Le conte le laisse ici dans sa geôle pour nous ramener au roi Artus, qui vient d’être averti par le message d’une dame de ses vassales[1] que Galehaut, le fils de la géante, le prince des Îles étranges, se




préparait à passer outre avec une armée de cent mille fervêtus. « Dites à la dame qui vous envoie, répondit le roi, que je partirai cette nuit ou demain au plus tard. À Dieu ne plaise que j’attende un seul jour, quand on ose mettre le pied sur nos terres ! » Et sans écouter les remontrances de ses chevaliers, il partit de grand matin avec environ sept mille hommes d’armes. Que pouvait un si faible nombre devant l’armée de Galehaut ? Cependant, grâce aux merveilleuses prouesses de messire Gauvain, le Roi des cent chevaliers fut obligé de céder le terrain à plusieurs reprises ; mais le prince Galehaut, qui dédaignait de combattre en personne un ennemi si faiblement soutenu, contraignit enfin les Bretons à sonner la retraite. Il y eut devant les deux camps un furieux combat ; Gauvain, couvert de blessures, arrêta les ennemis devant les premiers retranchements : mais à peine les assaillants se furent-ils retirés que lui-même tomba sanglant, inanimé, et le bruit de sa mort se répandit dans l’armée. Rien ne peut exprimer la douleur qu’en ressentirent la reine et tous ceux qui tenaient à l’honneur du roi.
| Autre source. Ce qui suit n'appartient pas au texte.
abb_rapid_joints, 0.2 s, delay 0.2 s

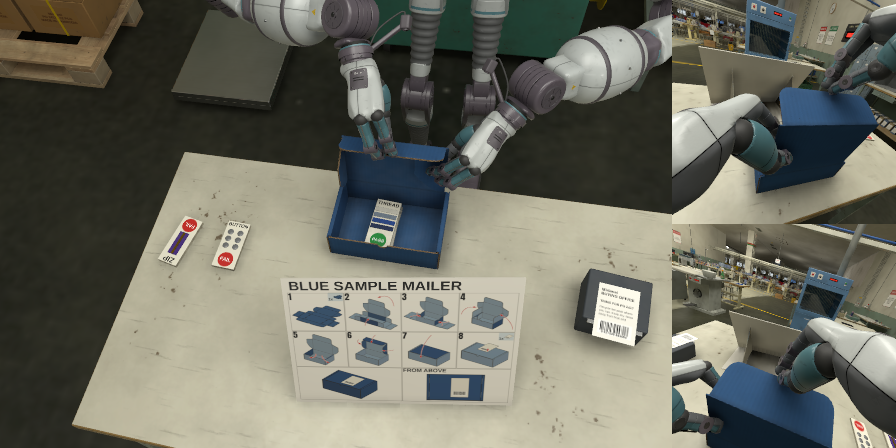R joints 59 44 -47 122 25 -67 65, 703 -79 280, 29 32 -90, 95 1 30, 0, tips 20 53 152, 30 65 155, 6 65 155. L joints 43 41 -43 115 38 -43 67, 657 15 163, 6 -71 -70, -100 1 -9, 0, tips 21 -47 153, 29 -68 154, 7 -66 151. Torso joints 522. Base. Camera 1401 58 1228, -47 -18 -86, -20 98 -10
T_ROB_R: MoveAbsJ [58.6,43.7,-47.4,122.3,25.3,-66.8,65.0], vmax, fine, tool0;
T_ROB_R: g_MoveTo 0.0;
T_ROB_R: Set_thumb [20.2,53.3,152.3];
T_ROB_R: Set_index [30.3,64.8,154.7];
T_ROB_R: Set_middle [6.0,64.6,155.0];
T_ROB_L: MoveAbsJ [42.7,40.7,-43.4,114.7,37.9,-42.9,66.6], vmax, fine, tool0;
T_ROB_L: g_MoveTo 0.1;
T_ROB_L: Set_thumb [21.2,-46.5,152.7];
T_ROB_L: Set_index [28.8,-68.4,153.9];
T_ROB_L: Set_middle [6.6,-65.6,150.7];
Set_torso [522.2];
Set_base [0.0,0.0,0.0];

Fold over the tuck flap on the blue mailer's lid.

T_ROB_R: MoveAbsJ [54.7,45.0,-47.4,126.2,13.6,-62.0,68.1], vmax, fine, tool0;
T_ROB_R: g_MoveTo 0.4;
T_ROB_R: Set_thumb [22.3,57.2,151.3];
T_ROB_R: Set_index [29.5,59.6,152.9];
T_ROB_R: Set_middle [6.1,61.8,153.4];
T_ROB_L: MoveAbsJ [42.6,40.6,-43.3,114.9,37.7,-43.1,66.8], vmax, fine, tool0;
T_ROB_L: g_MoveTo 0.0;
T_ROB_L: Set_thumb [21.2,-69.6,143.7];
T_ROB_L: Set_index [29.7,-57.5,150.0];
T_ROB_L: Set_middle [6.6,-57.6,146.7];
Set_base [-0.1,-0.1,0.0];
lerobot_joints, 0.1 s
Le camp des Bretons s’étendait le long d’une rivière, à sept lieues environ de la cité de Malehaut. La jeune et riche dame qui retenait le Bon chevalier dans sa geôle avait perdu naguère son baron ; mais elle était aimée de tous ses hommes, et quand on demandait aux gens du pays ce qu’ils pensaient d’elle, ils répondaient : « C’est la reine de toutes les dames. »
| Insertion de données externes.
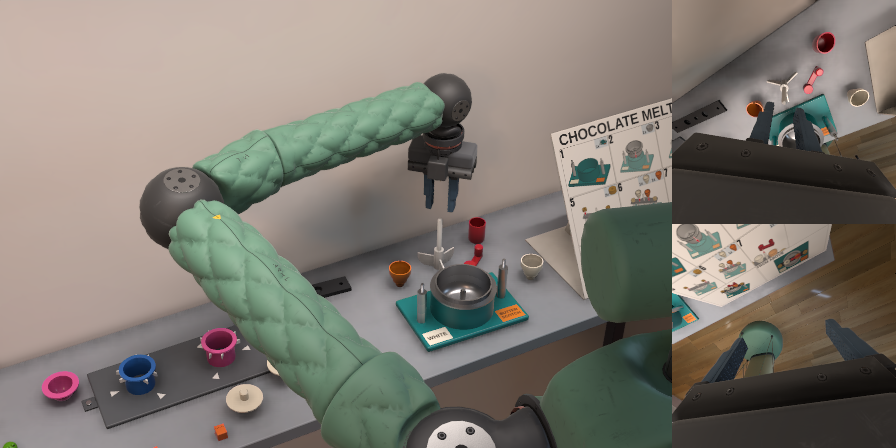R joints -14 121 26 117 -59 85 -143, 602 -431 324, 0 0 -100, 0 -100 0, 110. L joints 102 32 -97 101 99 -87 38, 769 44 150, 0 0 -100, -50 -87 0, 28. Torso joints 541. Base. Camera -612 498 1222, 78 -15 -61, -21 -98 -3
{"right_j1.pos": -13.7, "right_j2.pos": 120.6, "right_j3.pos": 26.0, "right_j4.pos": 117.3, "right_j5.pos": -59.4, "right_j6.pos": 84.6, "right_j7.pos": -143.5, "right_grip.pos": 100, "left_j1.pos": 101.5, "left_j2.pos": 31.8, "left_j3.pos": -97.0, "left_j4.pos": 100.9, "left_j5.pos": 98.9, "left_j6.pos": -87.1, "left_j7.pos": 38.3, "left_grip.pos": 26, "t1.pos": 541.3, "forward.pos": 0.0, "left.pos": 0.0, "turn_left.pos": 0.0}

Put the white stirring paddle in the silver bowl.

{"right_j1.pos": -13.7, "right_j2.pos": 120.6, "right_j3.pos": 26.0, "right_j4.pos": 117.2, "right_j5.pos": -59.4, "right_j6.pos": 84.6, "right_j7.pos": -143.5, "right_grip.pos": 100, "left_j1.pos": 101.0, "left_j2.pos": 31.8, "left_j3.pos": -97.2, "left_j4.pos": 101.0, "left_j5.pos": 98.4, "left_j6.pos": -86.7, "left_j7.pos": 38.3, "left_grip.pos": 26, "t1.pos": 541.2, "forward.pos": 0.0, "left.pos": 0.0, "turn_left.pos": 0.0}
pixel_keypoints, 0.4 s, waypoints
On a vu que, de la geôle où il était enfermé, le Bon chevalier pouvait entendre et voir tout ce qu’on faisait dans la grande salle. Plusieurs vassaux, au retour de la bataille livrée par Galehaut aux Bretons, ne manquèrent pas de raconter les grandes prouesses et les blessures dangereuses de monseigneur Gauvain. Le Bon chevalier fit alors signe à celui d’entre eux qui paraissait avoir le plus d’autorité sur la dame de Malehaut : « Je vous prie, dit-il, d’aller demander à votre dame la faveur d’un entretien. » Le prud’homme obéit, et bientôt vint tirer le prisonnier de la geôle pour l’amener dans la chambre haute.
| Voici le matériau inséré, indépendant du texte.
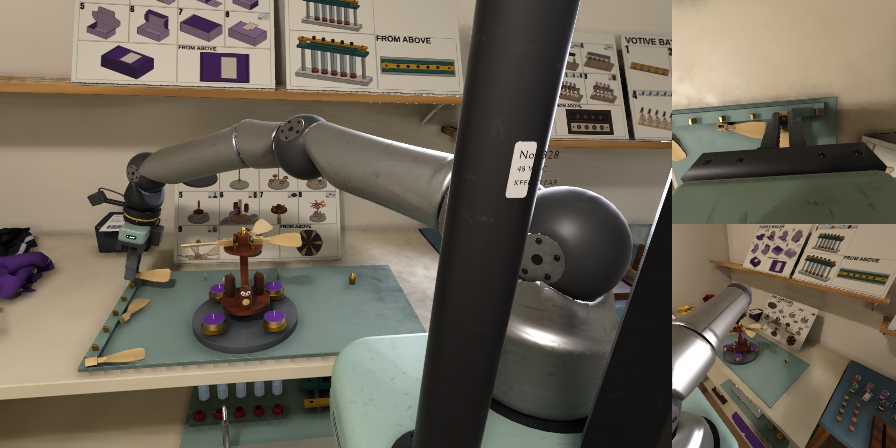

« Beau sire, dit la dame, que me voulez-vous ? — Dame, que vous me mettiez à rançon. Je suis un pauvre chevalier ; mais il en est plus d’un, parmi les hommes du roi Artus, qui volontiers me rachèteraient. — Beau sire, répond la dame, je ne vous ai pas retenu dans l’espoir d’une rançon, mais pour la justice que je dois à mon sénéchal, dont vous avez tué le fils. — Je l’ai fait, dame, pour ne pas être parjure ; mais, croyez-moi, s’il vous plaisait me mettre à rançon, vous n’en auriez pas regret. J’apprends que les échelles du roi Artus et du prince Galehaut doivent encore se rencontrer demain ; laissez-moi prendre part à l’assemblée, et je promets de rentrer la nuit même en votre prison, s’il me reste assez de force pour y revenir. — Chevalier, je vous l’accorderai volontiers, à une seule condition : vous me direz votre nom. — Hélas ! je ne le puis. — Vous n’irez donc pas à l’assemblée. — Je veux bien prendre l’engagement de vous satisfaire, dès que je le pourrai. — Eh bien, partez dès cette nuit, si vous voulez. — Grand merci, dame. » Et il fut reconduit à la geôle.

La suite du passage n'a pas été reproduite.